An inquiry by the Cross-Party Group on Tackling Islamophobia reveals that the abuse of Muslims is a “regular issue” in Scottish society.
It said the problem – predominantly experienced on the streets, restaurants and public transport – has also percolated into places of work and education.
Some 83 per cent of 447 Muslims surveyed said they experienced Islamophobia “directly” mainly in the form of verbal abuse. More than 80 per cent said their friends or family members endured the issue.
The findings also showed that 65 per cent of Glasgow residents reported having experienced verbal abuse, compared to 52 per cent of those living outside the city.
Many respondents said Islamophobia is perpetuated by “Scottish politicians” and it has filtered into local party politics; the inquiry found that this tends to “intensify before and during election campaigns”.
Scotland’s Labour leader Anas Sarwar, who heads the group of parliamentarians that organised the inquiry, said the results “should shame us all”.
“We pride ourselves on being a welcome and tolerant country, but it’s clear how much more work we have to do. There are people in Scotland who feel scared to leave their homes for fear of verbal or physical attack, are withdrawing from public services with devastating knock-on consequences on their health and education and feel they are outsiders in their own country”, he told the BBC.
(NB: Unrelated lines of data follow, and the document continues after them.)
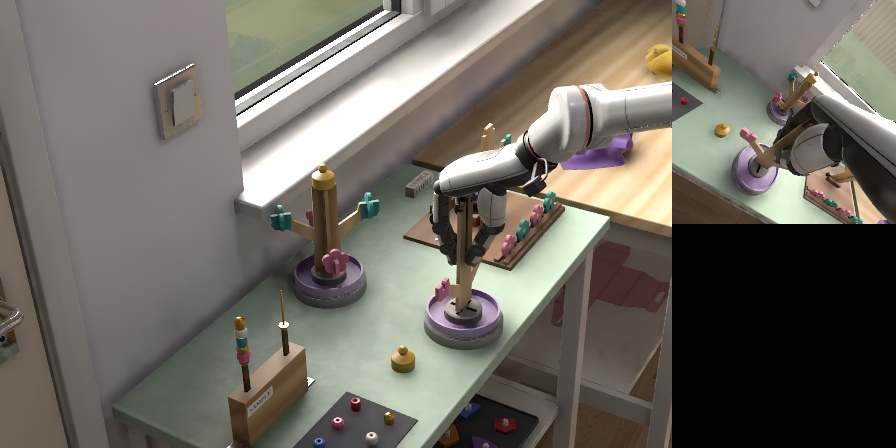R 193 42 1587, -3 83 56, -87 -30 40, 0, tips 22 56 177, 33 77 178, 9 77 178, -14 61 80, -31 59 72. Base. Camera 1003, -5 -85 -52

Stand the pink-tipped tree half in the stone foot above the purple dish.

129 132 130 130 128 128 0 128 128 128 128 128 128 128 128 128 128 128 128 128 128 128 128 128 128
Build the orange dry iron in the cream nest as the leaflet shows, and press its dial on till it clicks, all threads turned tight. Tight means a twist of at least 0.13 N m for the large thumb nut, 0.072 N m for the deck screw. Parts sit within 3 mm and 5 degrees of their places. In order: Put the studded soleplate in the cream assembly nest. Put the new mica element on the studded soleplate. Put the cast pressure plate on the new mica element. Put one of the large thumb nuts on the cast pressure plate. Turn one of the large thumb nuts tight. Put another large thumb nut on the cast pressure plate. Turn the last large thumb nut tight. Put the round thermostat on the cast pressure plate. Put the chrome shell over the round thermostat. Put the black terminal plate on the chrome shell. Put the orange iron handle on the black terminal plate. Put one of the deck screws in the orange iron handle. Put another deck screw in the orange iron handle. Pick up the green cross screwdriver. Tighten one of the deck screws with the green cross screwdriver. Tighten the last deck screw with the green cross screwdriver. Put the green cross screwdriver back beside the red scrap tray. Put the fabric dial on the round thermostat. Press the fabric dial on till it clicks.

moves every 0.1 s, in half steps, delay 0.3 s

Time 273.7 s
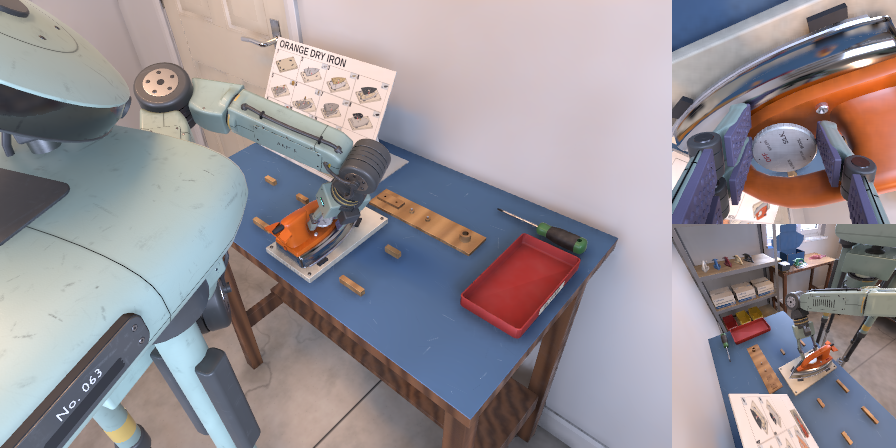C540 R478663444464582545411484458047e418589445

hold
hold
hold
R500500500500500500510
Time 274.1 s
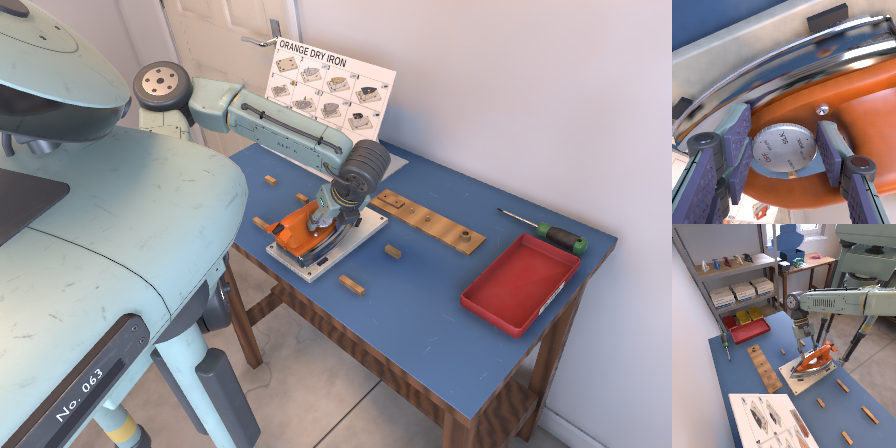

The inquiry report, authored by Peter Hopkins, recommended the government support initiatives to recruit more officers from within Scotland’s diverse communities, including Muslims, into the police force.
Ministers should also “fund restorative justice initiatives to work with offenders”, it said.
Among other recommendations, it said the government should provide funding for initiatives, organisations and agencies that challenge Islamophobia and racism in the country.
On tackling abuse at the workplace, it suggests the inclusion of representatives from diverse communities “where possible” on interview panels.